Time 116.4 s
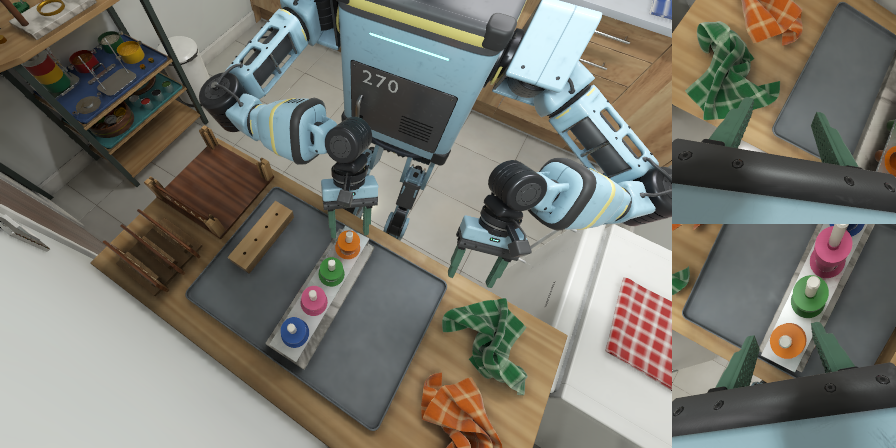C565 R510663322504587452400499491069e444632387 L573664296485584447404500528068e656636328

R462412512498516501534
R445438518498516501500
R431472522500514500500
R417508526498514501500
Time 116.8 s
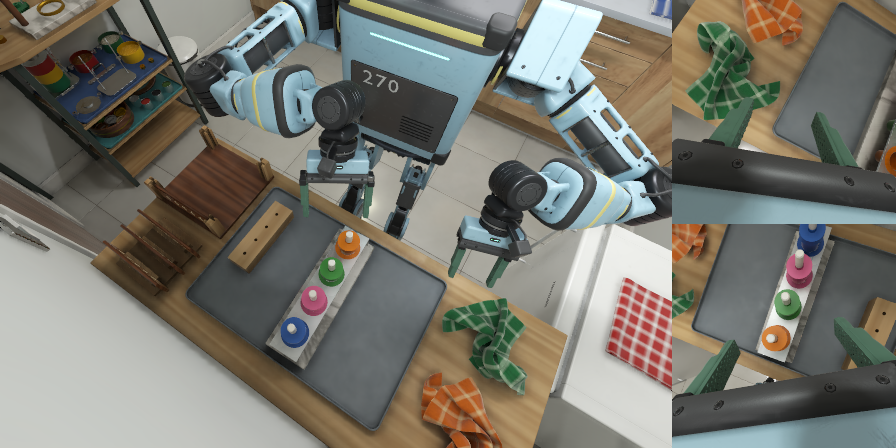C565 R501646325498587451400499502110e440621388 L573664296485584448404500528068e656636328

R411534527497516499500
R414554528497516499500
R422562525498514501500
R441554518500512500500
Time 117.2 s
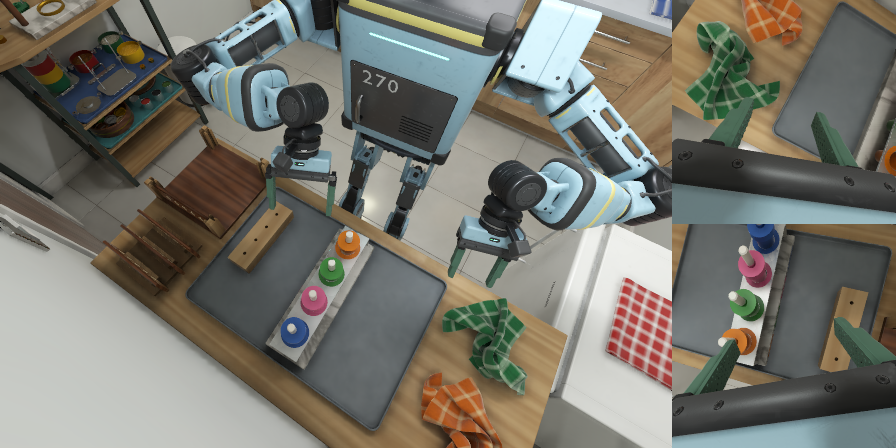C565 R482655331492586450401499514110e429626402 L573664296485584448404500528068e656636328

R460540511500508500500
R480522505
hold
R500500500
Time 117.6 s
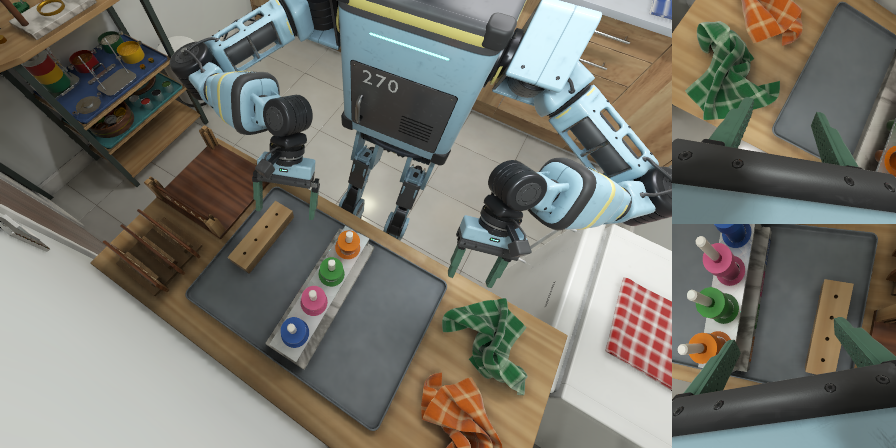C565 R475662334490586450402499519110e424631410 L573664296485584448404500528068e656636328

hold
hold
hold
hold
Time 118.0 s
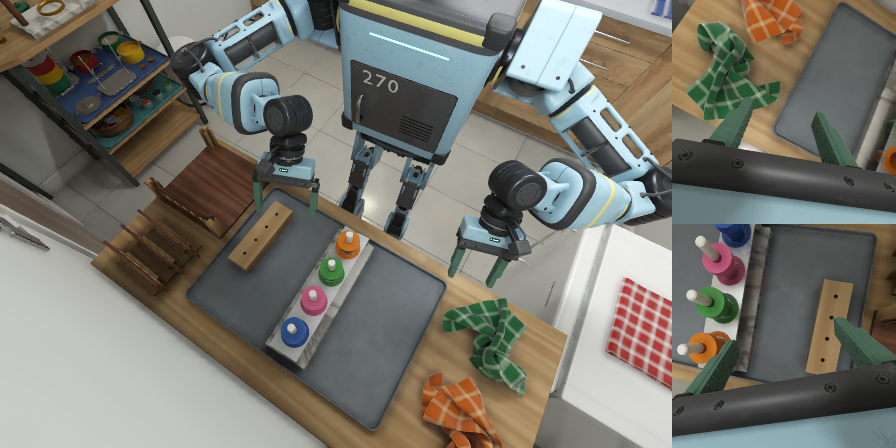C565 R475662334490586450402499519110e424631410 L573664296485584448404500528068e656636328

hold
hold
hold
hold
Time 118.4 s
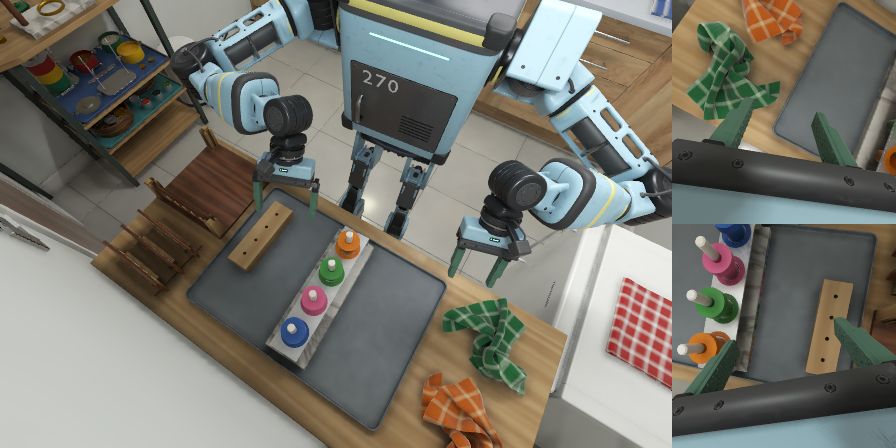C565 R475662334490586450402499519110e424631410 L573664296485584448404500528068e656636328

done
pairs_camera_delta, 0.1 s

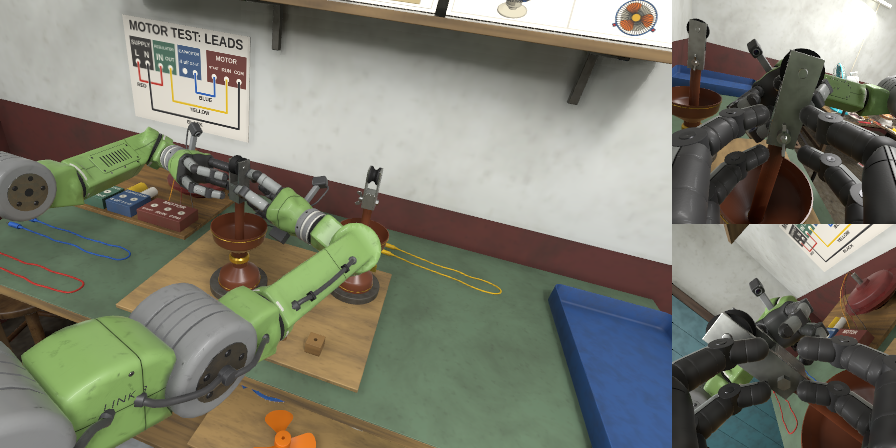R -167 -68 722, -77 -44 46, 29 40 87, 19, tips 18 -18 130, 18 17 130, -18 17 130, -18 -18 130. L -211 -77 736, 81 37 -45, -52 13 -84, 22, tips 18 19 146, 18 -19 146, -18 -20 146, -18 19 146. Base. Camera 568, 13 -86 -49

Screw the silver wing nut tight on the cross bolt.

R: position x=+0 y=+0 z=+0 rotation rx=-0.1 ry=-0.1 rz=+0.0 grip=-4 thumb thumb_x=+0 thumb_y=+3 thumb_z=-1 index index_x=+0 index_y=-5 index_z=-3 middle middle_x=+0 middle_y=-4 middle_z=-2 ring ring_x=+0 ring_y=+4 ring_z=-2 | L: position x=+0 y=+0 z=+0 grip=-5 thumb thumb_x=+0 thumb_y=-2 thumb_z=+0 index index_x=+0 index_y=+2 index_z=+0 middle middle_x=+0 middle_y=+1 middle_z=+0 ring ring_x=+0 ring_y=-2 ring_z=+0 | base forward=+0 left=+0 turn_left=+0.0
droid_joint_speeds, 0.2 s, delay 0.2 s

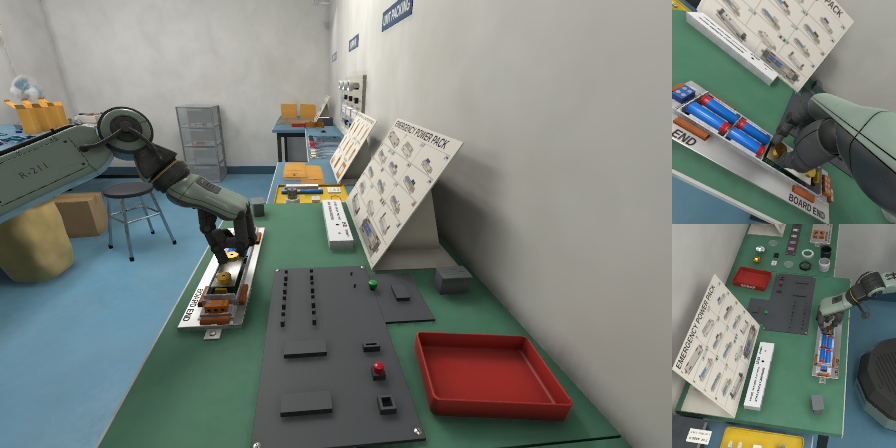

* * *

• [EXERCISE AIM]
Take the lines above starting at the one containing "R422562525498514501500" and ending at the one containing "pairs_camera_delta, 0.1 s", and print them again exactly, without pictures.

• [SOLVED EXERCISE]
R422562525498514501500
R441554518500512500500
Time 117.2 s
C565 R482655331492586450401499514110e429626402 L573664296485584448404500528068e656636328

R460540511500508500500
R480522505
hold
R500500500
Time 117.6 s
C565 R475662334490586450402499519110e424631410 L573664296485584448404500528068e656636328

hold
hold
hold
hold
Time 118.0 s
C565 R475662334490586450402499519110e424631410 L573664296485584448404500528068e656636328

hold
hold
hold
hold
Time 118.4 s
C565 R475662334490586450402499519110e424631410 L573664296485584448404500528068e656636328

done
pairs_camera_delta, 0.1 s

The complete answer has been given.